By Alexander Marrow and Gleb Stolyarov
(Reuters) -Russian tech giant Yandex reported a 27% fall in second-quarter profits on Thursday as costs rose from a year earlier when the company tightened spending in the immediate aftermath of Russia’s invasion of Ukraine.
Often dubbed “Russia’s Google”, Yandex has struggled to balance domestic pressures with the interests of its Western investors since Russia sent troops into Ukraine in February 2022.
Yandex’s adjusted net income dropped to 9.6 billion roubles ($106.8 million) while its adjusted earnings before income, tax, depreciation and amortisation (EBITDA) fell 4% to 24.7 billion roubles.

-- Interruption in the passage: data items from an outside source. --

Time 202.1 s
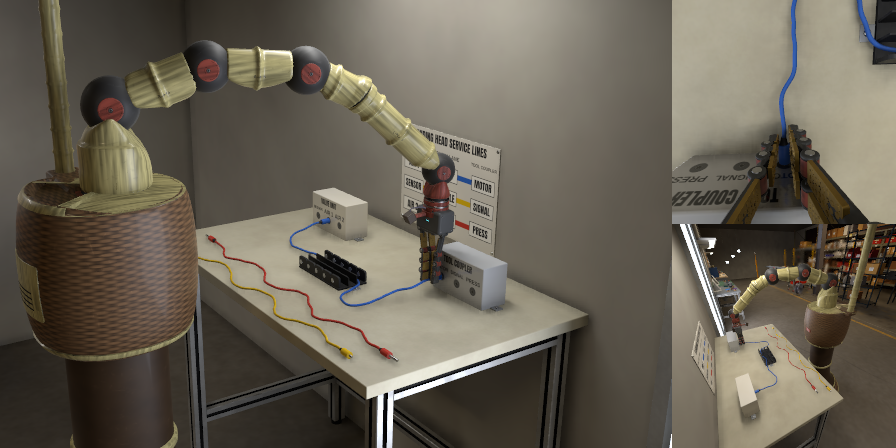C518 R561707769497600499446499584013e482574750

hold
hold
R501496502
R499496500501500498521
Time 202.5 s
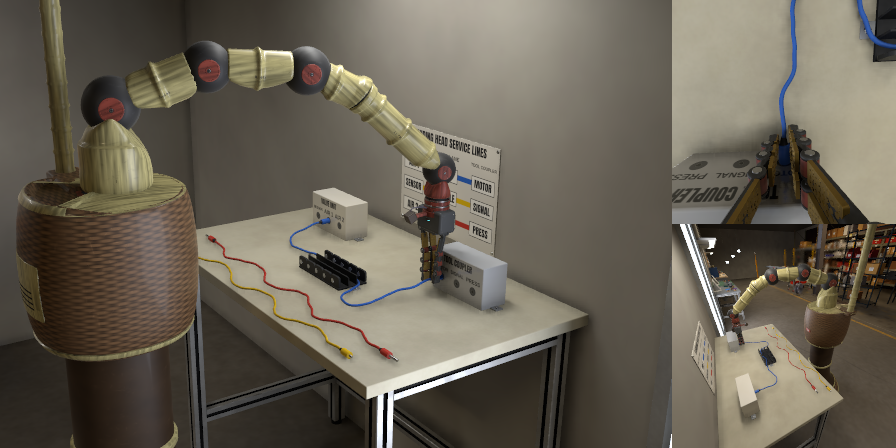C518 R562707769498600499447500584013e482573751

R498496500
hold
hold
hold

“The decline was expected and is due to the fact that the second quarter of 2022 was an ‘anomaly’ for the whole market,” Yandex said, referring to the year-earlier period.
“A year ago, Yandex had strong EBITDA due to a very low base of costs. The company froze hiring, cut part of its marketing budgets and was generally stricter on cost control.”
Yandex spent 18.4 billion roubles in the quarter, almost 140% more than a year earlier, it said in a presentation, and notably higher than its average quarterly spend in 2022 or 2021.
Revenue continued to grow, gaining 55% to 182.5 billion roubles, Yandex said, while its e-commerce division’s gross merchandise volume (GMV) rose 89% versus a 67% gain last quarter.
Search and portal, for years Yandex’s majority business driver, accounted for just 37% of revenue in the quarter, with e-commerce and ride-tech taking 19% and 18% respectively.
Yandex has benefited from the decision by Alphabet’s Google to stop selling online advertising in Russia last March, while keeping some free services available.
Yandex said its share of the Russian search market averaged 63.6% in the second quarter.
Yandex’s Dutch-registered holding company is advancing plans to divest ownership and control of most of Yandex Group with a corporate restructuring.
Sources told Reuters in May that shareholders in Yandex’s holding company, many of whom are Western investment funds, could be in line to make $7 billion from a full divestment of its Russian businesses.
U.S. sanctions imposed last week on Alexei Kudrin, the former finance minister now spearheading Yandex’s restructuring efforts, could hamper those plans.